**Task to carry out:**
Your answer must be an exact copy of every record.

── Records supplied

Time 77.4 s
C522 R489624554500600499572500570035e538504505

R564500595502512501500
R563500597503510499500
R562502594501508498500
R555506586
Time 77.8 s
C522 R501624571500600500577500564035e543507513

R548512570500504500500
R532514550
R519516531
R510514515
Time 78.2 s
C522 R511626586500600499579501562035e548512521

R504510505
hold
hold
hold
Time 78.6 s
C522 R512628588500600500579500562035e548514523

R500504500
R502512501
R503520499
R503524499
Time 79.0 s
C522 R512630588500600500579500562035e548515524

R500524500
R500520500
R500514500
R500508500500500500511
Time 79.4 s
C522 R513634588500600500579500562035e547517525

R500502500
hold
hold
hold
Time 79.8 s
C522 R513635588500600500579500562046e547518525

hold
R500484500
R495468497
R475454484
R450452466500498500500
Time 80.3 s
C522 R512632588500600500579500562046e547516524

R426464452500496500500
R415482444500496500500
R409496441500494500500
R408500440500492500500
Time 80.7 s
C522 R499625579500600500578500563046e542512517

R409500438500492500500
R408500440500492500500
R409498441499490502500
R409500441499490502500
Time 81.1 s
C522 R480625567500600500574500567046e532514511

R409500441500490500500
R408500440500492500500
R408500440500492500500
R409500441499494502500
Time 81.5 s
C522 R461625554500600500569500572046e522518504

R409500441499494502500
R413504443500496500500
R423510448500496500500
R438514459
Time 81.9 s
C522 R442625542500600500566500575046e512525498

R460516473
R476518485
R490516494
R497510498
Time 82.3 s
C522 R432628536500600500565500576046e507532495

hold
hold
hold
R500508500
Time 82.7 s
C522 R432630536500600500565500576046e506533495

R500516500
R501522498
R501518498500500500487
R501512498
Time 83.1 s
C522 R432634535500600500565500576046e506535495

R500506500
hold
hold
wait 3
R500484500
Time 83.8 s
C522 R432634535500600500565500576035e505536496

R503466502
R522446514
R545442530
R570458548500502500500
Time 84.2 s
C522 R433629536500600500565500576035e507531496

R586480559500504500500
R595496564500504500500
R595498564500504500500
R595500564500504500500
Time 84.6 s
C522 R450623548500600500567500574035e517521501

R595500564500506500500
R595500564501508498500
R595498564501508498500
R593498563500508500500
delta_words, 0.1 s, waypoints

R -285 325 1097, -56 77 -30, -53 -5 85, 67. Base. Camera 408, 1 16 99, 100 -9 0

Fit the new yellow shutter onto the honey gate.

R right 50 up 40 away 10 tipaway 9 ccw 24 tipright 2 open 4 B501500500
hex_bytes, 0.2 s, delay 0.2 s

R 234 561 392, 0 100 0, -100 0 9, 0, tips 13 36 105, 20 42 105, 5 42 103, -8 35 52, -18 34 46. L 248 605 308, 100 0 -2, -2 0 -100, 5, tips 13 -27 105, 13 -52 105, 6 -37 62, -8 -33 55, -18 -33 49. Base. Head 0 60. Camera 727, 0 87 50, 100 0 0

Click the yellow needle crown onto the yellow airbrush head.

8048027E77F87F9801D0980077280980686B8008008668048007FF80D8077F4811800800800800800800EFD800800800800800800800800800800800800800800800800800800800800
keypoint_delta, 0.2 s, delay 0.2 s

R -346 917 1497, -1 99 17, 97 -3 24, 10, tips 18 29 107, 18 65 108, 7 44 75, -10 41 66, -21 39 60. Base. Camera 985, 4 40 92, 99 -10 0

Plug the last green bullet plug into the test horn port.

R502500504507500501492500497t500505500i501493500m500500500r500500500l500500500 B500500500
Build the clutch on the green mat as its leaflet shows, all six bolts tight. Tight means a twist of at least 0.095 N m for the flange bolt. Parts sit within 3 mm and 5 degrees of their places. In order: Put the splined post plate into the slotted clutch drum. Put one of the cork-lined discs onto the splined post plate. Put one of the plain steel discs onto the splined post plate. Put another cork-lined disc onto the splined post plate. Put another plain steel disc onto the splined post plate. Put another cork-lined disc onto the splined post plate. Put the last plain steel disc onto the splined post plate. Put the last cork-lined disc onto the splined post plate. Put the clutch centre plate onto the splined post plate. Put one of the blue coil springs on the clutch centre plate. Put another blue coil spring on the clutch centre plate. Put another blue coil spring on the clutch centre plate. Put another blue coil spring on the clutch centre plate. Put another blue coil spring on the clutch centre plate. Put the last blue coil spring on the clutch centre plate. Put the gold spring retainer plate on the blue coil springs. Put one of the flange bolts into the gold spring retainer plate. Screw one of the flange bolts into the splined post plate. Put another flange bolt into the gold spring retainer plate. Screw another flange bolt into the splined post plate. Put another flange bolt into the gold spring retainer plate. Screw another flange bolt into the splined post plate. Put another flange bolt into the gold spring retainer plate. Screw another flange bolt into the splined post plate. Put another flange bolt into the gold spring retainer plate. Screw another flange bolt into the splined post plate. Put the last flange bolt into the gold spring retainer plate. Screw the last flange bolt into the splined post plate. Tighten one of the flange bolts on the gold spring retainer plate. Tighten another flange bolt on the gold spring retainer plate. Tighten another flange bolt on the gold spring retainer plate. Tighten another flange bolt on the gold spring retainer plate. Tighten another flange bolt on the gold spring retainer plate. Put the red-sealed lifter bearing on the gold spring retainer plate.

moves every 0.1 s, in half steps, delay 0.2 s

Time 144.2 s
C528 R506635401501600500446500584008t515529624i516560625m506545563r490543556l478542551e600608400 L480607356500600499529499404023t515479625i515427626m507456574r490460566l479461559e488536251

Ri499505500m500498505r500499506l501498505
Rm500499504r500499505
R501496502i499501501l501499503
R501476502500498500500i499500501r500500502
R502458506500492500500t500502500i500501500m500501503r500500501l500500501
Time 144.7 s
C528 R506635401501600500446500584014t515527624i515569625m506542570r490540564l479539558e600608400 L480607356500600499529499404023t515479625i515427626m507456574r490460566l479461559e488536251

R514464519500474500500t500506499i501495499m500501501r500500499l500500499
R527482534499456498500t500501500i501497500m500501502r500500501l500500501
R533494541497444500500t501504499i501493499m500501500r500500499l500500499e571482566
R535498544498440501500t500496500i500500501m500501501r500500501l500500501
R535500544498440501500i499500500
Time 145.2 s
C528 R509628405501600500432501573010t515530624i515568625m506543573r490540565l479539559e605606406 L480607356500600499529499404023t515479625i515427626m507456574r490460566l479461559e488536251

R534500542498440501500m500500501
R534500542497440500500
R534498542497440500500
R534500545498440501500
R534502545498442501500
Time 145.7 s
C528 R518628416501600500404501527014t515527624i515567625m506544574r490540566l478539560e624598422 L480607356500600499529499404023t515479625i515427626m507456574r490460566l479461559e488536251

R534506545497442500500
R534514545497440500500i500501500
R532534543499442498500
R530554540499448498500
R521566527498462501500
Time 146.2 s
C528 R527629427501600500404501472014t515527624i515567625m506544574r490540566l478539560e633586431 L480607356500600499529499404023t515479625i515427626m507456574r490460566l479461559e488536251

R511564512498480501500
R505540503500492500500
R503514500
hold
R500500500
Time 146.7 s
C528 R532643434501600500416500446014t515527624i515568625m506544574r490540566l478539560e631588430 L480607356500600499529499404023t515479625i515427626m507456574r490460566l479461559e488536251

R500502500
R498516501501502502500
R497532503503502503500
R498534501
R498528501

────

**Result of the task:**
Time 77.4 s
C522 R489624554500600499572500570035e538504505

R564500595502512501500
R563500597503510499500
R562502594501508498500
R555506586
Time 77.8 s
C522 R501624571500600500577500564035e543507513

R548512570500504500500
R532514550
R519516531
R510514515
Time 78.2 s
C522 R511626586500600499579501562035e548512521

R504510505
hold
hold
hold
Time 78.6 s
C522 R512628588500600500579500562035e548514523

R500504500
R502512501
R503520499
R503524499
Time 79.0 s
C522 R512630588500600500579500562035e548515524

R500524500
R500520500
R500514500
R500508500500500500511
Time 79.4 s
C522 R513634588500600500579500562035e547517525

R500502500
hold
hold
hold
Time 79.8 s
C522 R513635588500600500579500562046e547518525

hold
R500484500
R495468497
R475454484
R450452466500498500500
Time 80.3 s
C522 R512632588500600500579500562046e547516524

R426464452500496500500
R415482444500496500500
R409496441500494500500
R408500440500492500500
Time 80.7 s
C522 R499625579500600500578500563046e542512517

R409500438500492500500
R408500440500492500500
R409498441499490502500
R409500441499490502500
Time 81.1 s
C522 R480625567500600500574500567046e532514511

R409500441500490500500
R408500440500492500500
R408500440500492500500
R409500441499494502500
Time 81.5 s
C522 R461625554500600500569500572046e522518504

R409500441499494502500
R413504443500496500500
R423510448500496500500
R438514459
Time 81.9 s
C522 R442625542500600500566500575046e512525498

R460516473
R476518485
R490516494
R497510498
Time 82.3 s
C522 R432628536500600500565500576046e507532495

hold
hold
hold
R500508500
Time 82.7 s
C522 R432630536500600500565500576046e506533495

R500516500
R501522498
R501518498500500500487
R501512498
Time 83.1 s
C522 R432634535500600500565500576046e506535495

R500506500
hold
hold
wait 3
R500484500
Time 83.8 s
C522 R432634535500600500565500576035e505536496

R503466502
R522446514
R545442530
R570458548500502500500
Time 84.2 s
C522 R433629536500600500565500576035e507531496

R586480559500504500500
R595496564500504500500
R595498564500504500500
R595500564500504500500
Time 84.6 s
C522 R450623548500600500567500574035e517521501

R595500564500506500500
R595500564501508498500
R595498564501508498500
R593498563500508500500
delta_words, 0.1 s, waypoints

R -285 325 1097, -56 77 -30, -53 -5 85, 67. Base. Camera 408, 1 16 99, 100 -9 0

Fit the new yellow shutter onto the honey gate.

R right 50 up 40 away 10 tipaway 9 ccw 24 tipright 2 open 4 B501500500
hex_bytes, 0.2 s, delay 0.2 s

R 234 561 392, 0 100 0, -100 0 9, 0, tips 13 36 105, 20 42 105, 5 42 103, -8 35 52, -18 34 46. L 248 605 308, 100 0 -2, -2 0 -100, 5, tips 13 -27 105, 13 -52 105, 6 -37 62, -8 -33 55, -18 -33 49. Base. Head 0 60. Camera 727, 0 87 50, 100 0 0

Click the yellow needle crown onto the yellow airbrush head.

8048027E77F87F9801D0980077280980686B8008008668048007FF80D8077F4811800800800800800800EFD800800800800800800800800800800800800800800800800800800800800
keypoint_delta, 0.2 s, delay 0.2 s

R -346 917 1497, -1 99 17, 97 -3 24, 10, tips 18 29 107, 18 65 108, 7 44 75, -10 41 66, -21 39 60. Base. Camera 985, 4 40 92, 99 -10 0

Plug the last green bullet plug into the test horn port.

R502500504507500501492500497t500505500i501493500m500500500r500500500l500500500 B500500500
Build the clutch on the green mat as its leaflet shows, all six bolts tight. Tight means a twist of at least 0.095 N m for the flange bolt. Parts sit within 3 mm and 5 degrees of their places. In order: Put the splined post plate into the slotted clutch drum. Put one of the cork-lined discs onto the splined post plate. Put one of the plain steel discs onto the splined post plate. Put another cork-lined disc onto the splined post plate. Put another plain steel disc onto the splined post plate. Put another cork-lined disc onto the splined post plate. Put the last plain steel disc onto the splined post plate. Put the last cork-lined disc onto the splined post plate. Put the clutch centre plate onto the splined post plate. Put one of the blue coil springs on the clutch centre plate. Put another blue coil spring on the clutch centre plate. Put another blue coil spring on the clutch centre plate. Put another blue coil spring on the clutch centre plate. Put another blue coil spring on the clutch centre plate. Put the last blue coil spring on the clutch centre plate. Put the gold spring retainer plate on the blue coil springs. Put one of the flange bolts into the gold spring retainer plate. Screw one of the flange bolts into the splined post plate. Put another flange bolt into the gold spring retainer plate. Screw another flange bolt into the splined post plate. Put another flange bolt into the gold spring retainer plate. Screw another flange bolt into the splined post plate. Put another flange bolt into the gold spring retainer plate. Screw another flange bolt into the splined post plate. Put another flange bolt into the gold spring retainer plate. Screw another flange bolt into the splined post plate. Put the last flange bolt into the gold spring retainer plate. Screw the last flange bolt into the splined post plate. Tighten one of the flange bolts on the gold spring retainer plate. Tighten another flange bolt on the gold spring retainer plate. Tighten another flange bolt on the gold spring retainer plate. Tighten another flange bolt on the gold spring retainer plate. Tighten another flange bolt on the gold spring retainer plate. Put the red-sealed lifter bearing on the gold spring retainer plate.

moves every 0.1 s, in half steps, delay 0.2 s

Time 144.2 s
C528 R506635401501600500446500584008t515529624i516560625m506545563r490543556l478542551e600608400 L480607356500600499529499404023t515479625i515427626m507456574r490460566l479461559e488536251

Ri499505500m500498505r500499506l501498505
Rm500499504r500499505
R501496502i499501501l501499503
R501476502500498500500i499500501r500500502
R502458506500492500500t500502500i500501500m500501503r500500501l500500501
Time 144.7 s
C528 R506635401501600500446500584014t515527624i515569625m506542570r490540564l479539558e600608400 L480607356500600499529499404023t515479625i515427626m507456574r490460566l479461559e488536251

R514464519500474500500t500506499i501495499m500501501r500500499l500500499
R527482534499456498500t500501500i501497500m500501502r500500501l500500501
R533494541497444500500t501504499i501493499m500501500r500500499l500500499e571482566
R535498544498440501500t500496500i500500501m500501501r500500501l500500501
R535500544498440501500i499500500
Time 145.2 s
C528 R509628405501600500432501573010t515530624i515568625m506543573r490540565l479539559e605606406 L480607356500600499529499404023t515479625i515427626m507456574r490460566l479461559e488536251

R534500542498440501500m500500501
R534500542497440500500
R534498542497440500500
R534500545498440501500
R534502545498442501500
Time 145.7 s
C528 R518628416501600500404501527014t515527624i515567625m506544574r490540566l478539560e624598422 L480607356500600499529499404023t515479625i515427626m507456574r490460566l479461559e488536251

R534506545497442500500
R534514545497440500500i500501500
R532534543499442498500
R530554540499448498500
R521566527498462501500
Time 146.2 s
C528 R527629427501600500404501472014t515527624i515567625m506544574r490540566l478539560e633586431 L480607356500600499529499404023t515479625i515427626m507456574r490460566l479461559e488536251

R511564512498480501500
R505540503500492500500
R503514500
hold
R500500500
Time 146.7 s
C528 R532643434501600500416500446014t515527624i515568625m506544574r490540566l478539560e631588430 L480607356500600499529499404023t515479625i515427626m507456574r490460566l479461559e488536251

R500502500
R498516501501502502500
R497532503503502503500
R498534501
R498528501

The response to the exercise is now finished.